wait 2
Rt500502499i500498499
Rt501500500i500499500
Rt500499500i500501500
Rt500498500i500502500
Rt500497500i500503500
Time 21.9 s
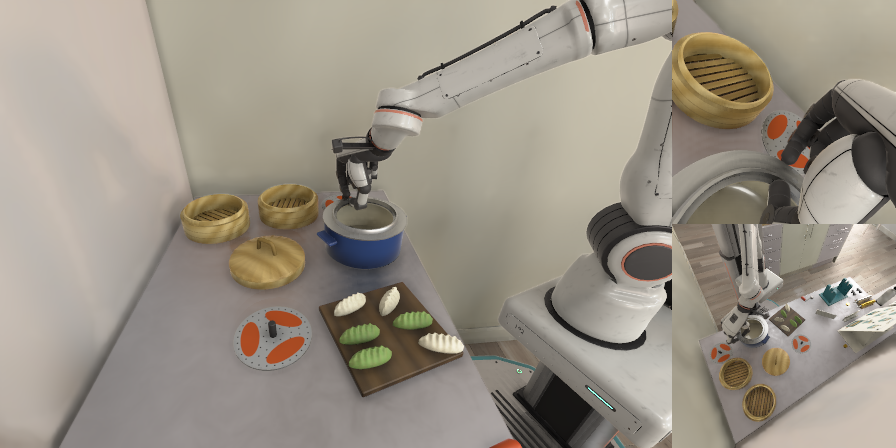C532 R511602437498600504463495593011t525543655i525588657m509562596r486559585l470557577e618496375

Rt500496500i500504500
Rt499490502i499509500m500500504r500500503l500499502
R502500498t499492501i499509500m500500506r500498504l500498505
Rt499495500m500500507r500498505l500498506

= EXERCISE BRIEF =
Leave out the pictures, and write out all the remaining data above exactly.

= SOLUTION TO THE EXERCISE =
wait 2
Rt500502499i500498499
Rt501500500i500499500
Rt500499500i500501500
Rt500498500i500502500
Rt500497500i500503500
Time 21.9 s
C532 R511602437498600504463495593011t525543655i525588657m509562596r486559585l470557577e618496375

Rt500496500i500504500
Rt499490502i499509500m500500504r500500503l500499502
R502500498t499492501i499509500m500500506r500498504l500498505
Rt499495500m500500507r500498505l500498506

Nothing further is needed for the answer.